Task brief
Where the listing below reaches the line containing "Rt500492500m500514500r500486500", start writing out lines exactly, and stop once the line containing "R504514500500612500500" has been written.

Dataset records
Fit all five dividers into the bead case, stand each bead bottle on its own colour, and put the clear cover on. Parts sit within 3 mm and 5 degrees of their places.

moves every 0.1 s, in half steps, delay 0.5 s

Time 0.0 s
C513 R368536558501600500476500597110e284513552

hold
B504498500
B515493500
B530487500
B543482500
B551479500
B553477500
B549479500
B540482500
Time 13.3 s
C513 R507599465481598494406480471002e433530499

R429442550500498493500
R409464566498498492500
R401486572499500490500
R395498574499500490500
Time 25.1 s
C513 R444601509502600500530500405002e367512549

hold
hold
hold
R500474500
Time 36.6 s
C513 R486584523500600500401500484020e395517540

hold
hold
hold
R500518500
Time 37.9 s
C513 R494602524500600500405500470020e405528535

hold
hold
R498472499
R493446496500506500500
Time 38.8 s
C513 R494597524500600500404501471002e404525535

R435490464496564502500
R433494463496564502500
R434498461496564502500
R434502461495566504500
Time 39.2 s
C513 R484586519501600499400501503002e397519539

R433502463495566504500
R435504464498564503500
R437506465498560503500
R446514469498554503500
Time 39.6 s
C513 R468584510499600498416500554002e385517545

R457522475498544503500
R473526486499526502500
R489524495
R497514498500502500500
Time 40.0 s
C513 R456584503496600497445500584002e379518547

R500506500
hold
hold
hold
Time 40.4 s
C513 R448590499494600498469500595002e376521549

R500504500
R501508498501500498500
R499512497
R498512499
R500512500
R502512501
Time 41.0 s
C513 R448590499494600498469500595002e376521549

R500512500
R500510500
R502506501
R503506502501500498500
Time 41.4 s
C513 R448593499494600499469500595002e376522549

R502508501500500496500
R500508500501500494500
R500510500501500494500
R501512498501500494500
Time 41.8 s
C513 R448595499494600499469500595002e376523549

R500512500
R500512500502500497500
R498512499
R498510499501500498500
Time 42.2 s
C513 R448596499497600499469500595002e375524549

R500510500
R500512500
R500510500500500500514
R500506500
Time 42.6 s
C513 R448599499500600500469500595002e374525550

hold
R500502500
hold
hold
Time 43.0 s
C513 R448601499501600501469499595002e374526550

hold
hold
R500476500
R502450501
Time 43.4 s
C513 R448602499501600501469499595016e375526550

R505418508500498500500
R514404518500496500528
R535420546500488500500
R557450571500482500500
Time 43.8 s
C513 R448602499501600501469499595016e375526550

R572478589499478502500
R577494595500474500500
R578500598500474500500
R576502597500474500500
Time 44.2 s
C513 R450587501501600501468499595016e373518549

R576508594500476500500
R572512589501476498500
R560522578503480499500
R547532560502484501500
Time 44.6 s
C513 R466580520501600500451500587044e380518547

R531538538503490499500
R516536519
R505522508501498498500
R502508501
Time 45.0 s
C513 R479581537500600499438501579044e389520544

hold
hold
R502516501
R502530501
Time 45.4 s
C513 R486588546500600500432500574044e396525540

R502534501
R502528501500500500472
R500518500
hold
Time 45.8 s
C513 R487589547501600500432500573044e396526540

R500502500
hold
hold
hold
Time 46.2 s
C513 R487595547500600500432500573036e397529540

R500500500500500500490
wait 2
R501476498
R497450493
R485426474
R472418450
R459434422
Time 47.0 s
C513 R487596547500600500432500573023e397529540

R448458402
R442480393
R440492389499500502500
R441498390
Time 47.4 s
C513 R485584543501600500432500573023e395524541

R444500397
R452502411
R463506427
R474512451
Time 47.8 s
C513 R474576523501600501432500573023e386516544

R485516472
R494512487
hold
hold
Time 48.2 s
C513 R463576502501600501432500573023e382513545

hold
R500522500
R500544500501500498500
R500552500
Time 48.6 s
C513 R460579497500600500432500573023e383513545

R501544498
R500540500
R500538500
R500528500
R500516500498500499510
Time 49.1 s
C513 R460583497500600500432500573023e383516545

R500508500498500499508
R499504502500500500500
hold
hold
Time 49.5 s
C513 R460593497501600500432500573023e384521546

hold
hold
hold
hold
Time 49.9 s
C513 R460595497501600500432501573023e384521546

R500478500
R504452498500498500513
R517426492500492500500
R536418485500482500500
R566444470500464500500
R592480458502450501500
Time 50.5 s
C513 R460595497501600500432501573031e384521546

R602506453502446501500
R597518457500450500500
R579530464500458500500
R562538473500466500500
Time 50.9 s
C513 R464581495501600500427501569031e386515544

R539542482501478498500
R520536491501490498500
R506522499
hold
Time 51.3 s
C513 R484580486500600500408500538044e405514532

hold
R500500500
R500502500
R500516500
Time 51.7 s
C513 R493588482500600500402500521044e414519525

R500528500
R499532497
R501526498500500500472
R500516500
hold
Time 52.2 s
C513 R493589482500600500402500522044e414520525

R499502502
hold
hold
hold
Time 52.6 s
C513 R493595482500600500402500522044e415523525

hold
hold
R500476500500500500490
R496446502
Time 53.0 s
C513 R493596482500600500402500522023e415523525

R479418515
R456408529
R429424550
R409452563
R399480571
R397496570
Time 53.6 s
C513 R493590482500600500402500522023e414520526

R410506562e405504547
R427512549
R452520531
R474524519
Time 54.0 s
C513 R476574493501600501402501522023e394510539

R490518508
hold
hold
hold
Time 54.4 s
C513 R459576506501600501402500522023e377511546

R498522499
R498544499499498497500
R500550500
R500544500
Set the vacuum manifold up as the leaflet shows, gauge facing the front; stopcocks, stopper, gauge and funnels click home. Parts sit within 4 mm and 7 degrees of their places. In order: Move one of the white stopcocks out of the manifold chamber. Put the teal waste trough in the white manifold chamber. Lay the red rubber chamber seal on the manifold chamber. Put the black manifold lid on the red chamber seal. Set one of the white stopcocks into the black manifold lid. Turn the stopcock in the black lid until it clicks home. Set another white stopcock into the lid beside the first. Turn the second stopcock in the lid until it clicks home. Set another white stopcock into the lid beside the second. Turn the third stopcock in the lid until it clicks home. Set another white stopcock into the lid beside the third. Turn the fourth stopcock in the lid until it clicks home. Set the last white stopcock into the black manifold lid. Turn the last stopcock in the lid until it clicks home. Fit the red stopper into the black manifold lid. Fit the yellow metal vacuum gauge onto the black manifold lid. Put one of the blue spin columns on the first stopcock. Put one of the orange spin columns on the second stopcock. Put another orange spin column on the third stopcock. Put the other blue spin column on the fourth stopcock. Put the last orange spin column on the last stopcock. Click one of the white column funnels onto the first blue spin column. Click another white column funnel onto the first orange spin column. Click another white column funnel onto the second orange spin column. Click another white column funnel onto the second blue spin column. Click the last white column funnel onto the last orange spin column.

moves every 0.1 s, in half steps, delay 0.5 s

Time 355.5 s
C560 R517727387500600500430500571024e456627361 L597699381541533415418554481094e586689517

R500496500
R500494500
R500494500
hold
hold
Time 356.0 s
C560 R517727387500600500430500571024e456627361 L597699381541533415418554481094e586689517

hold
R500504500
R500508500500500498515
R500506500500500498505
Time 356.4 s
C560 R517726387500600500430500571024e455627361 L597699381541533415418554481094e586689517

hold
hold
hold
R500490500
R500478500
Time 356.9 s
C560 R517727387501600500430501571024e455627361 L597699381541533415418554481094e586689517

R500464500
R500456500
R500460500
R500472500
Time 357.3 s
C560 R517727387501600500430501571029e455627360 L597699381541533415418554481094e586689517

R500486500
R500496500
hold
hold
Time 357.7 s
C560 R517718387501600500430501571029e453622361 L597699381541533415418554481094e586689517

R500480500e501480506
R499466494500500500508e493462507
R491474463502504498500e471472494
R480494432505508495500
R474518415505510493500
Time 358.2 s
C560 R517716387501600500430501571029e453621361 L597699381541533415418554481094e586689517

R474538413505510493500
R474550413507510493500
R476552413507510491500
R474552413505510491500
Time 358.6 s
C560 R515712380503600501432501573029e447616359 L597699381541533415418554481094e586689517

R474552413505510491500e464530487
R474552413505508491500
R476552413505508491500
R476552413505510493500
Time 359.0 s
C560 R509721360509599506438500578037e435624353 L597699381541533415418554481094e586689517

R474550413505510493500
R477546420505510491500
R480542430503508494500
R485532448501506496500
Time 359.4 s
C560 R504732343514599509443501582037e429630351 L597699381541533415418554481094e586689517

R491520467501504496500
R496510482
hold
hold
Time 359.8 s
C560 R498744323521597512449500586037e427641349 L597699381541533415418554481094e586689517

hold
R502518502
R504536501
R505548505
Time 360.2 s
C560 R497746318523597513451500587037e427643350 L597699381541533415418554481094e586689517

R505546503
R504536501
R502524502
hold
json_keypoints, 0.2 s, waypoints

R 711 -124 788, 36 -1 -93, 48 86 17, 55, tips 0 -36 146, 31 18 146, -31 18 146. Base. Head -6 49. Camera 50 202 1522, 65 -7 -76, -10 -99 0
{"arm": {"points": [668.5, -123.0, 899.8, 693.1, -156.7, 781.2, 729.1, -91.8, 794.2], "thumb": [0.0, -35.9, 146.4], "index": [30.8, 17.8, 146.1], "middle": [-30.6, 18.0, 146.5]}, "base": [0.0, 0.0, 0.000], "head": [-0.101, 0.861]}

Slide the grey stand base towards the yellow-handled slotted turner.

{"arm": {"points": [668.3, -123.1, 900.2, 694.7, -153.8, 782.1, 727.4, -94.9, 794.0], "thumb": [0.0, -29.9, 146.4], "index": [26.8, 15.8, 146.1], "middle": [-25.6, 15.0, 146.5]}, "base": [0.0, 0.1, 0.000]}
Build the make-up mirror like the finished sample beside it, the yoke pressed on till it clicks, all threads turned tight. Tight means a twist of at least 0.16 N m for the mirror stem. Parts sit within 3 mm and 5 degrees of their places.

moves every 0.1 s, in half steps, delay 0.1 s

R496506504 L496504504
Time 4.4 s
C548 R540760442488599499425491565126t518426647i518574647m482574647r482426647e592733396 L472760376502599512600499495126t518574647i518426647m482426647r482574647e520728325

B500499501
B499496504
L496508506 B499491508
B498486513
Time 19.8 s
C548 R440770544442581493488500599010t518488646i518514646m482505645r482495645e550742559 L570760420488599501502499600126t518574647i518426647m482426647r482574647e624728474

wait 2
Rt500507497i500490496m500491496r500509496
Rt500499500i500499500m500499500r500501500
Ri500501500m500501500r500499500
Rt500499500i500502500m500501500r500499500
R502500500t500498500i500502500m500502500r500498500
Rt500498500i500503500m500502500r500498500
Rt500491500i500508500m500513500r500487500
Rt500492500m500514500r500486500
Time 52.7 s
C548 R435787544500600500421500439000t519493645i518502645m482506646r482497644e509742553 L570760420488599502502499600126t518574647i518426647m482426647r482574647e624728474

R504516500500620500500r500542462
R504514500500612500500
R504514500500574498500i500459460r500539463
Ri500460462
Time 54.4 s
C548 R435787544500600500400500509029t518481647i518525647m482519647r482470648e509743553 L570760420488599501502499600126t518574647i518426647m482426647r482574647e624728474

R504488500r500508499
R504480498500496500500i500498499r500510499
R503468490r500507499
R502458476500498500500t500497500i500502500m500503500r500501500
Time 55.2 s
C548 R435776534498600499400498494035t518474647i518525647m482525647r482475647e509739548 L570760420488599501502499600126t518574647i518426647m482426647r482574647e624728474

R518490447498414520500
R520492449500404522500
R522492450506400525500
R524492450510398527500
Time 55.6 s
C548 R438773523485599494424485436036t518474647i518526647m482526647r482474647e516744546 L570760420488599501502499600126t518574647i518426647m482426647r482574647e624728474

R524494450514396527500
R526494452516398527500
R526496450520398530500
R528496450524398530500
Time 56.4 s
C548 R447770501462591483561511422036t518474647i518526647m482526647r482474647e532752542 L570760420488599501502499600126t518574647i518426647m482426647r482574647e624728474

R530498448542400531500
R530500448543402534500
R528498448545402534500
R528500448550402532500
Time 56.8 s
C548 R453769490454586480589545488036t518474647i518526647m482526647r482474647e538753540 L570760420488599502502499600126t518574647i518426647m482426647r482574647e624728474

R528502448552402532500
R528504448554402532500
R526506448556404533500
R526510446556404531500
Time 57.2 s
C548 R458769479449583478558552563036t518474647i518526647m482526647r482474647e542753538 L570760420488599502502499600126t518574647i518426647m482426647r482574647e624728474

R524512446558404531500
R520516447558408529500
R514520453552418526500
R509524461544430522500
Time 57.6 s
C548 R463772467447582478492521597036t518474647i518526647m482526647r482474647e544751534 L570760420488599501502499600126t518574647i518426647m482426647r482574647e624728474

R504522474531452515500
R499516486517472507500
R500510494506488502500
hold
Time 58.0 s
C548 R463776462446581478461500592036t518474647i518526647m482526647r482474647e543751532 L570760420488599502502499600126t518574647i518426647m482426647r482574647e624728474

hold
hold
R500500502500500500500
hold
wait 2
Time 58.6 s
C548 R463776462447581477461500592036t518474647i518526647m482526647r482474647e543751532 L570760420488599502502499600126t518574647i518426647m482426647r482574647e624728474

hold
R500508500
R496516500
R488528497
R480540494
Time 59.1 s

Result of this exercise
Rt500492500m500514500r500486500
Time 52.7 s
C548 R435787544500600500421500439000t519493645i518502645m482506646r482497644e509742553 L570760420488599502502499600126t518574647i518426647m482426647r482574647e624728474

R504516500500620500500r500542462
R504514500500612500500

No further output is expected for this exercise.